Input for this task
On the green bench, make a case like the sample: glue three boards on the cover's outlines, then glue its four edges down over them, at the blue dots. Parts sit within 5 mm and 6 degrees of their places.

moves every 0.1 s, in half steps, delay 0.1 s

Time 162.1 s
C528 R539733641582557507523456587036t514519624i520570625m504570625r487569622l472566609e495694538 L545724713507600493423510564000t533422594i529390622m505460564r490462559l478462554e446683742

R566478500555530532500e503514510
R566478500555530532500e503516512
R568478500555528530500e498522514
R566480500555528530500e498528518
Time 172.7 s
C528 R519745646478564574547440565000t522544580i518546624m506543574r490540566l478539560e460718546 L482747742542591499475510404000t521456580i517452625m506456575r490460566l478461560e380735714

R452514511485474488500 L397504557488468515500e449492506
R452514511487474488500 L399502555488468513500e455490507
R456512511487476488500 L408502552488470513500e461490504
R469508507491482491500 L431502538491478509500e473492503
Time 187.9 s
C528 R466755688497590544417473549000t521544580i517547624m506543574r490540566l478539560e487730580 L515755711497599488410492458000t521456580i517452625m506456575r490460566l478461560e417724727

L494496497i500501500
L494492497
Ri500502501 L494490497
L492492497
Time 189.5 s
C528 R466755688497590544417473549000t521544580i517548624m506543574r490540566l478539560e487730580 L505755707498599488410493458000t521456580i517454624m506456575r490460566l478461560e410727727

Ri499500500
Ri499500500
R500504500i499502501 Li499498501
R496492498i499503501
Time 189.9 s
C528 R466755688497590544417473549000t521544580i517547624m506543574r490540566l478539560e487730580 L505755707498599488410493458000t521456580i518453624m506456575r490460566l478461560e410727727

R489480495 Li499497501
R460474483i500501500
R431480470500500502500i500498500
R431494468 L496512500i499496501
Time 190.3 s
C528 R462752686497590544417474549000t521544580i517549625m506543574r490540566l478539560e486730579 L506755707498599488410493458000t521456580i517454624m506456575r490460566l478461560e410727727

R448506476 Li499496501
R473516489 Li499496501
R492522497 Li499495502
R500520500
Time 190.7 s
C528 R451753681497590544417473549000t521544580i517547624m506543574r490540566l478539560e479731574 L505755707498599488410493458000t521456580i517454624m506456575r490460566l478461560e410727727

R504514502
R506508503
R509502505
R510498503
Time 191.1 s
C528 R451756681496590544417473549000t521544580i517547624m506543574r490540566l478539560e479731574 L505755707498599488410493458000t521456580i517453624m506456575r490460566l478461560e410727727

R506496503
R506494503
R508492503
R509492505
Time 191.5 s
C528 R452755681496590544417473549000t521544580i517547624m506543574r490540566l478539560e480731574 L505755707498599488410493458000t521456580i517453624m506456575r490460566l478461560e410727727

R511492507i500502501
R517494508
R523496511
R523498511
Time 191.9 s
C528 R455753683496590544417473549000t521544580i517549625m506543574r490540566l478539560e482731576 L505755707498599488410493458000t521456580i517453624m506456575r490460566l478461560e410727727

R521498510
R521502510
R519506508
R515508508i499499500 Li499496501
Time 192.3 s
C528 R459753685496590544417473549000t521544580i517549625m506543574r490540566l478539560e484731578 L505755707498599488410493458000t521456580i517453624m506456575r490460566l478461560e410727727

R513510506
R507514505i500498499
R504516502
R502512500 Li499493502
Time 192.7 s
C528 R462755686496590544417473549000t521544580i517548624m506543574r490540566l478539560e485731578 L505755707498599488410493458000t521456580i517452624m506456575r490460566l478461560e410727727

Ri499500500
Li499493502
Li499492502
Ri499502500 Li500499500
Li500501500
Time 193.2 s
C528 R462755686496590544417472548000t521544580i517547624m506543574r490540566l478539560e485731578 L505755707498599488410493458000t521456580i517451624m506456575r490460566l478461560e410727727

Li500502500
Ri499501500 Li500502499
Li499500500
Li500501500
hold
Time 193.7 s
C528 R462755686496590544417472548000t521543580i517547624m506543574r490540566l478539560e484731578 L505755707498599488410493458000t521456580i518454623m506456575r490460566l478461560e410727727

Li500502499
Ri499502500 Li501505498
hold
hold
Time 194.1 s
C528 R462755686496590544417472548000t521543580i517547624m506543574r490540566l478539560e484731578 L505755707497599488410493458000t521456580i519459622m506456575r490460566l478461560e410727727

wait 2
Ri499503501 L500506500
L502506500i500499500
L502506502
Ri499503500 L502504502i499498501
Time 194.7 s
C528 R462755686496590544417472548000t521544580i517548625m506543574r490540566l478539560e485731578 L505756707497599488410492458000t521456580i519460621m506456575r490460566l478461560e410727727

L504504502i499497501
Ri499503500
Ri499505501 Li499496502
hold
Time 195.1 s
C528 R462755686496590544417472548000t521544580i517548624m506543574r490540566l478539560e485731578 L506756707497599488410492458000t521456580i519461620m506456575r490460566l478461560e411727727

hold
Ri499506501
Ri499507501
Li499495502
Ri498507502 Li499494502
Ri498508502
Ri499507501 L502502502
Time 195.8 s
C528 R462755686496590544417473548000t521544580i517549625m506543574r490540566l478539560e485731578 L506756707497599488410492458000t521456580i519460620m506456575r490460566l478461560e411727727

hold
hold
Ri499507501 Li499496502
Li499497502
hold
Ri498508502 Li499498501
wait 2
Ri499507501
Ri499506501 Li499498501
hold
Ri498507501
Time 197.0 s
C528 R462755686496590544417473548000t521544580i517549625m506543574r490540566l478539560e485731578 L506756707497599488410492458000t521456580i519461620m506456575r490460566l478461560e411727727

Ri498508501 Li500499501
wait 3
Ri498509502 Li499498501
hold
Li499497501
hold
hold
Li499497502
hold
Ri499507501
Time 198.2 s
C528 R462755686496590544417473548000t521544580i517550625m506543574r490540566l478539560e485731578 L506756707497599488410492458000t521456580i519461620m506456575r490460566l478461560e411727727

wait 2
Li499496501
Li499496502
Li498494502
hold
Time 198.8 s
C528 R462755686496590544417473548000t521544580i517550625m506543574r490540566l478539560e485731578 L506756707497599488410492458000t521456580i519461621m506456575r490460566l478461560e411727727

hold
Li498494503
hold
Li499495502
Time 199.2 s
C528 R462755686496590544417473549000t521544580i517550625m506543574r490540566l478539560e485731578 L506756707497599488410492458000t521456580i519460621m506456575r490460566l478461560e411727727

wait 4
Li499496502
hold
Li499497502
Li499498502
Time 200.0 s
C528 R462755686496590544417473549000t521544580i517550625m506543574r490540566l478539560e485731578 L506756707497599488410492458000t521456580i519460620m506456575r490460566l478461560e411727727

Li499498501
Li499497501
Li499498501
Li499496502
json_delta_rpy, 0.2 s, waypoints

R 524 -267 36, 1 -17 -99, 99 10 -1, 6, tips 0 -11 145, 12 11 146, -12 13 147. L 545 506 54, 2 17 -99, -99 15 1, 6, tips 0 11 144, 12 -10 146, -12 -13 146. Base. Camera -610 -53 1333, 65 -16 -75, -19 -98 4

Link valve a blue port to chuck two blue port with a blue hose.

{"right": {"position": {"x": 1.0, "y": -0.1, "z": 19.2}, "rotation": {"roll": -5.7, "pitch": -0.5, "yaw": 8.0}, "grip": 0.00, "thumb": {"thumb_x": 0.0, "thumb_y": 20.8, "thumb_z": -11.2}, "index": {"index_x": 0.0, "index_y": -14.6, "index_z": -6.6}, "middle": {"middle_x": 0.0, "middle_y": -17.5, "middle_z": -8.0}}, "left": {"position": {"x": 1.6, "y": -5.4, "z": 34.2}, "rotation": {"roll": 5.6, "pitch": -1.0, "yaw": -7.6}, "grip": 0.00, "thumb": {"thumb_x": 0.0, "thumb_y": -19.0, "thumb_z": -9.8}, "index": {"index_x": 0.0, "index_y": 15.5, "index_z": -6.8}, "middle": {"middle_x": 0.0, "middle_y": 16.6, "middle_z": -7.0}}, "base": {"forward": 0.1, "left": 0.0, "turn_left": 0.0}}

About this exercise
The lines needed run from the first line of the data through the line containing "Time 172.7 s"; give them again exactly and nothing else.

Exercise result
On the green bench, make a case like the sample: glue three boards on the cover's outlines, then glue its four edges down over them, at the blue dots. Parts sit within 5 mm and 6 degrees of their places.

moves every 0.1 s, in half steps, delay 0.1 s

Time 162.1 s
C528 R539733641582557507523456587036t514519624i520570625m504570625r487569622l472566609e495694538 L545724713507600493423510564000t533422594i529390622m505460564r490462559l478462554e446683742

R566478500555530532500e503514510
R566478500555530532500e503516512
R568478500555528530500e498522514
R566480500555528530500e498528518
Time 172.7 s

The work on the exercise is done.